A porter put them and all their things into a beautiful black car. They hadn’t really brought very much, though his mother had allowed his beetle collection, because he wanted to add to it over the summer, and some of his favourite books. The car took them round the big square with its covered central market, the Sukiennice, his grandfather said, asking him to repeat it so he did and then passed a church which looked even bigger than the Stephansdom and had a tower topped with lots of spires. He could just see them if he bent forward.
Home, as his mother loudly announced was only a few minutes away, round one corner into a narrow street, then another, and they were there in a big pale yellow house, with curly windows and grandma was inside and the hugging started again. Grandma didn’t look the same. She had grown smaller, and her hair was streaked grey and white and black, but he remembered the softness of her voice, which had a kind of lilting music. He was going to have his own room she told him, but not here. Here he would share with Stefcia, which he didn’t mind at all, since they chatted like old mates w
ay into the night. First though, there was dinner at the huge linen-covered table that sparkled with silver and crystal. He watched his grandmother light candles and mutter some strange incantation as she wafted the smoke of the candles towards her. He noticed his mother and Grandpa exchanging looks and then a shrug and then they were all eating, and Grandma explained to him that she had been praying, welcoming in the Sabbath and thanking God for the good things they were about to eat. His grandfather seemed a little impatient with God and made a joke, saying that women always turned to him and to ritual when their men failed them. His grandfather was always making jokes Bruno wasn’t too sure he understood. But Grandpa gave him wine to drink, which made him feel very grown up.
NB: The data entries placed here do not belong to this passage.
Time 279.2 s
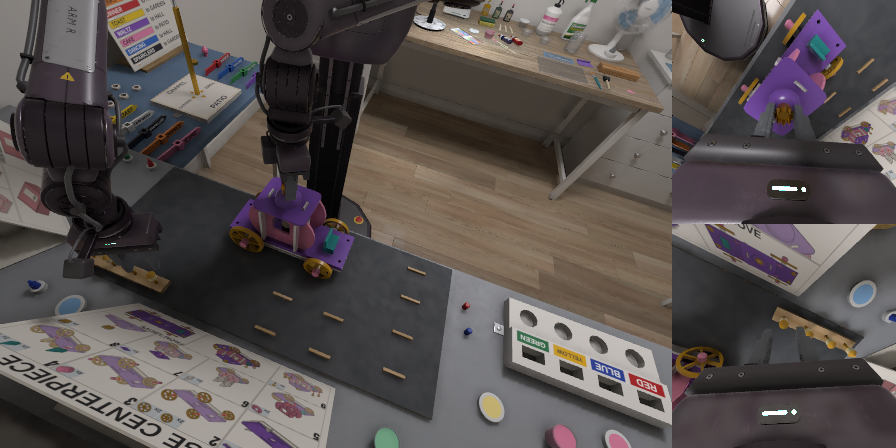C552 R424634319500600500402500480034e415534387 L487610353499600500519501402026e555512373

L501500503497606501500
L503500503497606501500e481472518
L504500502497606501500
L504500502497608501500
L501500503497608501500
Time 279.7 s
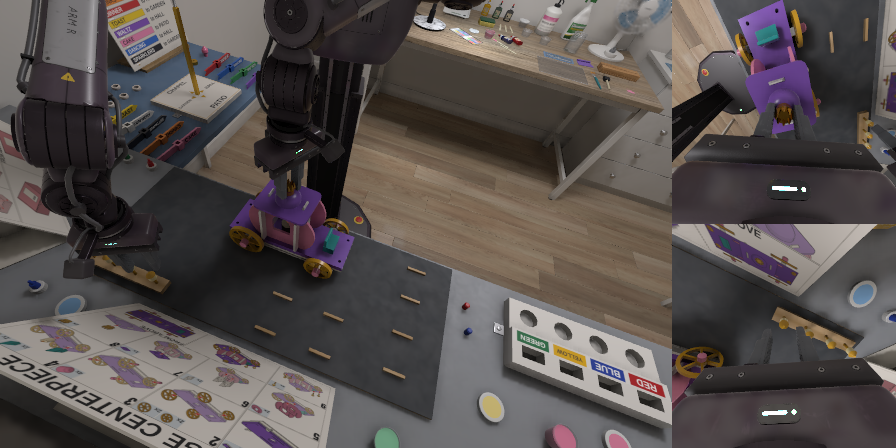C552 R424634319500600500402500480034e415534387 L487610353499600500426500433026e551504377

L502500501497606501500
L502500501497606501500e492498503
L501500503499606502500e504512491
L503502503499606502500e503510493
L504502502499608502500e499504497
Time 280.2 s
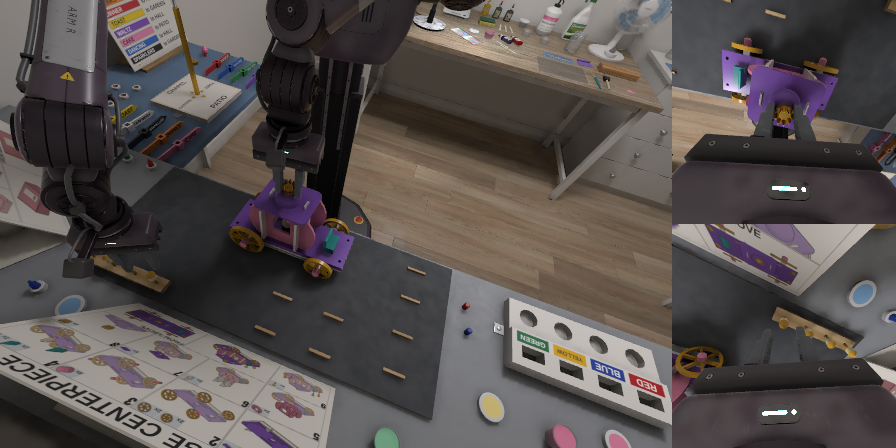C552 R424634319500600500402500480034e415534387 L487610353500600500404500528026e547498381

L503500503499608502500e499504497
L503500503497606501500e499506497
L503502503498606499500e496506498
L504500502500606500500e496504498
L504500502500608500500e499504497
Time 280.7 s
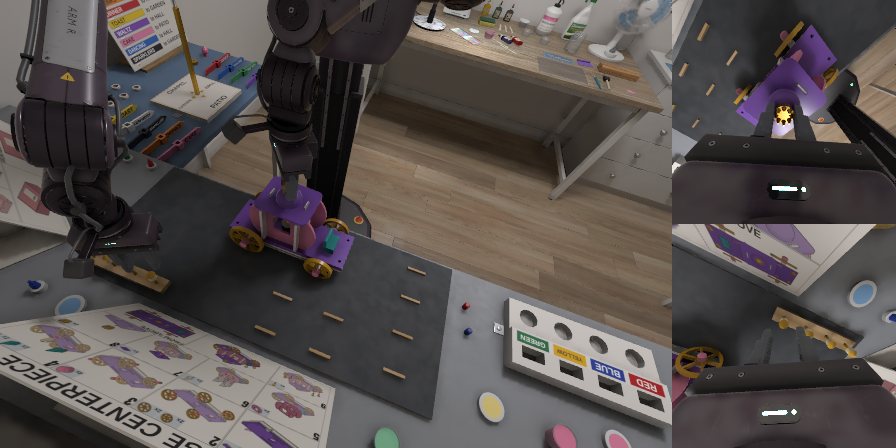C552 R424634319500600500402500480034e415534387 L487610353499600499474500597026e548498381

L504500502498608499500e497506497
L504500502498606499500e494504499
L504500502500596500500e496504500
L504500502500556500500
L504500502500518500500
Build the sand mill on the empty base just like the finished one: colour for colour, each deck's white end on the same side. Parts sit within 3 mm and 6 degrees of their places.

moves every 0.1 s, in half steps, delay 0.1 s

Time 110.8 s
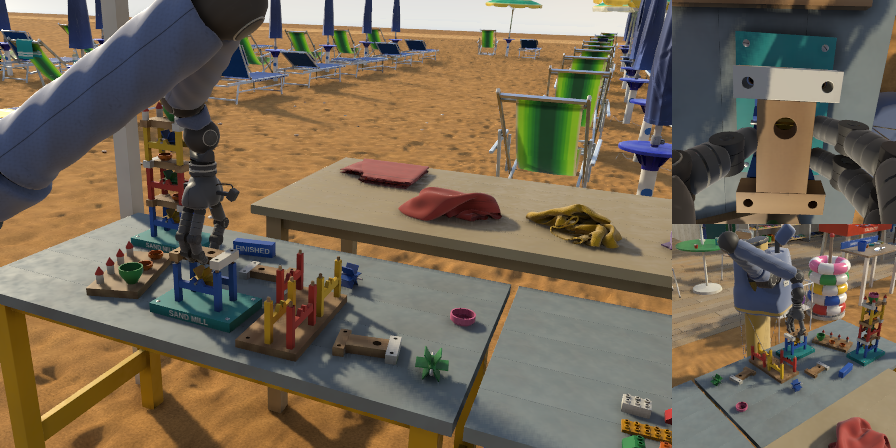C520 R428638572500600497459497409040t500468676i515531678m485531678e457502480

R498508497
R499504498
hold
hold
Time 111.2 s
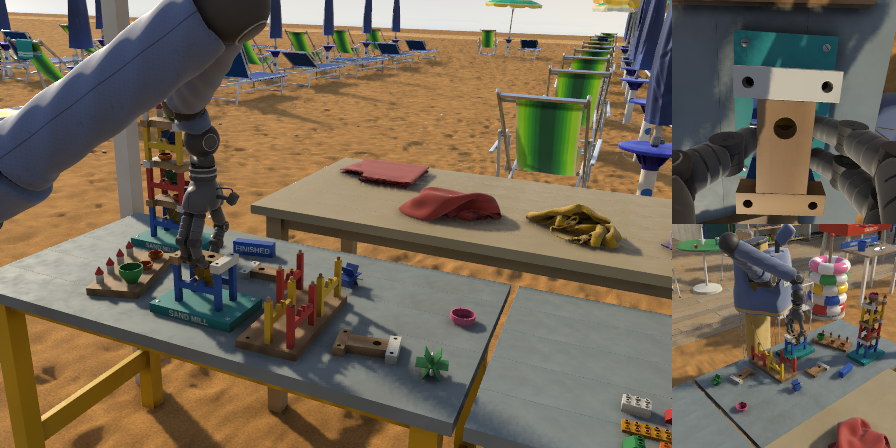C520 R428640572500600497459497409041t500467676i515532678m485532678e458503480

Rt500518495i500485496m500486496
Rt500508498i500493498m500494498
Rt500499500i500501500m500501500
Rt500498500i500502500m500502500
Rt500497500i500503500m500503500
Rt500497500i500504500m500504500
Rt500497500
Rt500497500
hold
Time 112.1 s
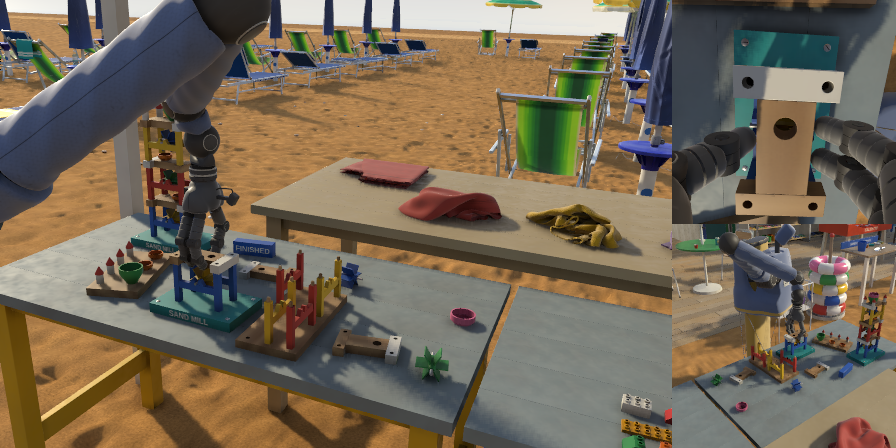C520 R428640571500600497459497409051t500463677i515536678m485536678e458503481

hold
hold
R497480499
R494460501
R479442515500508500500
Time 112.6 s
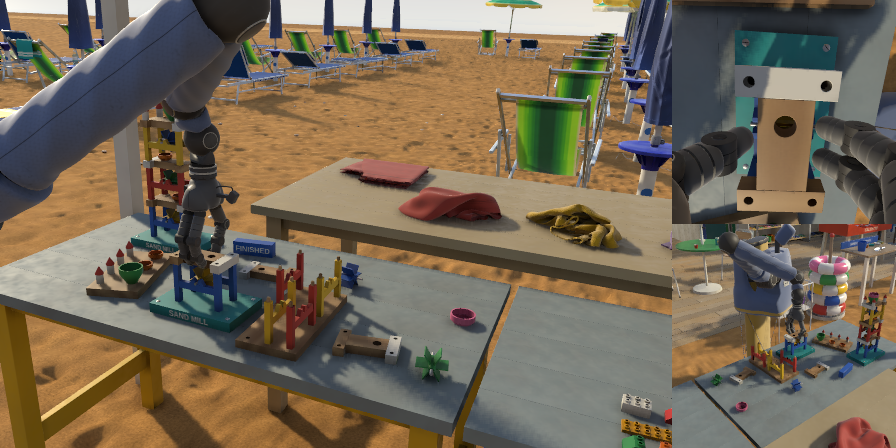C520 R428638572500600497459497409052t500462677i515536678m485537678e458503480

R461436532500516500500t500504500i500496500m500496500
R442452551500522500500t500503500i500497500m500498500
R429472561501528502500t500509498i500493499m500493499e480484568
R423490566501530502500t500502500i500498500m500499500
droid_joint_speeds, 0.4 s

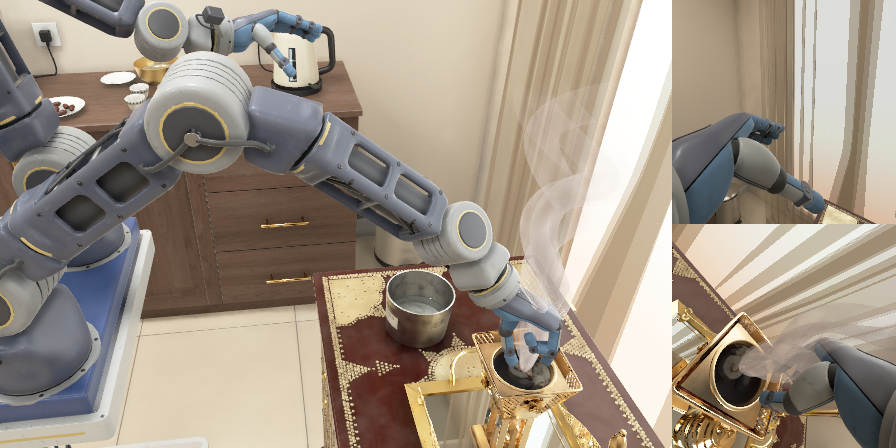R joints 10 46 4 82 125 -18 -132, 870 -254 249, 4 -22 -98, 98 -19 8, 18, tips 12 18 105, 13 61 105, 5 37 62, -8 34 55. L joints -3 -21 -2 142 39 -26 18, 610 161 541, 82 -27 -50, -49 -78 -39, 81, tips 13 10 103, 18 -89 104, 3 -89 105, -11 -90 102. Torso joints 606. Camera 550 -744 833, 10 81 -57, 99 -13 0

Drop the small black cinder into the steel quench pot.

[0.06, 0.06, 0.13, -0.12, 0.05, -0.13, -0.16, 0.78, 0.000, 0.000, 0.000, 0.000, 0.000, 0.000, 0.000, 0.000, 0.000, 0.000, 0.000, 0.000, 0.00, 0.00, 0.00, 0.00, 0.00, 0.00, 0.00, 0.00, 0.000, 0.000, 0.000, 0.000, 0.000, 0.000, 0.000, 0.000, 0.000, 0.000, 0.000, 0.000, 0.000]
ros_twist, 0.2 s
Later while he was laying out a game of solitaire his grandfather had shown him how to play, he overheard him talking to his mother. Talking about his uncle Pawel whom he had met once but when he was so little he didn’t remember. ‘She holds it against me,’ his grandfather said. ‘Pawel doesn’t want to leave France, even though there are problems with papers, and his law studies are at an end, and there’s little money. He’s taken up with a French woman on top of all that. So she wants me to go and fetch him, bring him home at once, but you know your brother. If he’s set his mind on something, I’m not going to convince him. Maybe Otto would have some effect.’
At which his mother burst into tears. ‘Do you know where those pigs have taken my Otto?’
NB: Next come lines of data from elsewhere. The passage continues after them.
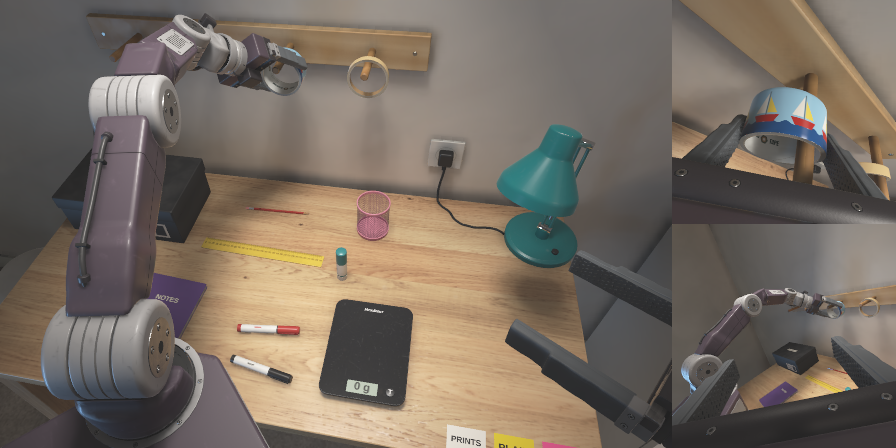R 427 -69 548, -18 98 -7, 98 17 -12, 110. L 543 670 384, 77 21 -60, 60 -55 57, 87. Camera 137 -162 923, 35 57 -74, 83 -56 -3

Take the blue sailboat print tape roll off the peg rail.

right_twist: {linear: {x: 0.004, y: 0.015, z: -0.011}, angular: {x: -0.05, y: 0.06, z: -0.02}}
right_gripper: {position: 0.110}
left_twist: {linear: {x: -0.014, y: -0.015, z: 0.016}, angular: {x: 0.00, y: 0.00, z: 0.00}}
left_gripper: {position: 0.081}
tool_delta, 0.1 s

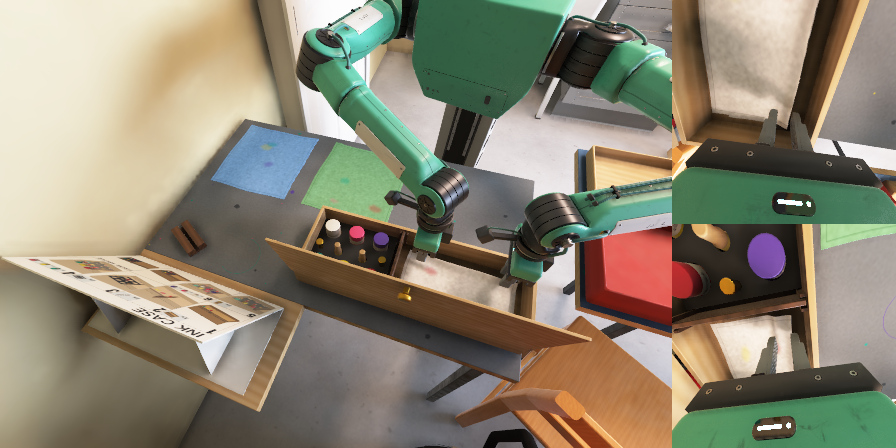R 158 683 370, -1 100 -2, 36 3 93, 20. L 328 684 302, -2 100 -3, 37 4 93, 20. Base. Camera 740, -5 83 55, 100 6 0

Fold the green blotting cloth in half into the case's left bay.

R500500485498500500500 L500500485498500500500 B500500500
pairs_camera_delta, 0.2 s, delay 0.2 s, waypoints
Bruno rushed over to comfort her. She held him so tightly he couldn’t breathe.
That night, when Stefcia wanted him to say his prayers along with her, he held back. He hadn’t done so before. There had seemed little harm in making Stefcia happy by saying the occasional ‘Hail Mary’ with her when she popped into a church on a whim. Or offering the evening prayer she recommended. But somehow, the proximity of his grandmother and those other prayers, the whole stormy matter of how he was a Jew, now made these prayers, which he knew were Catholic, seem wrong.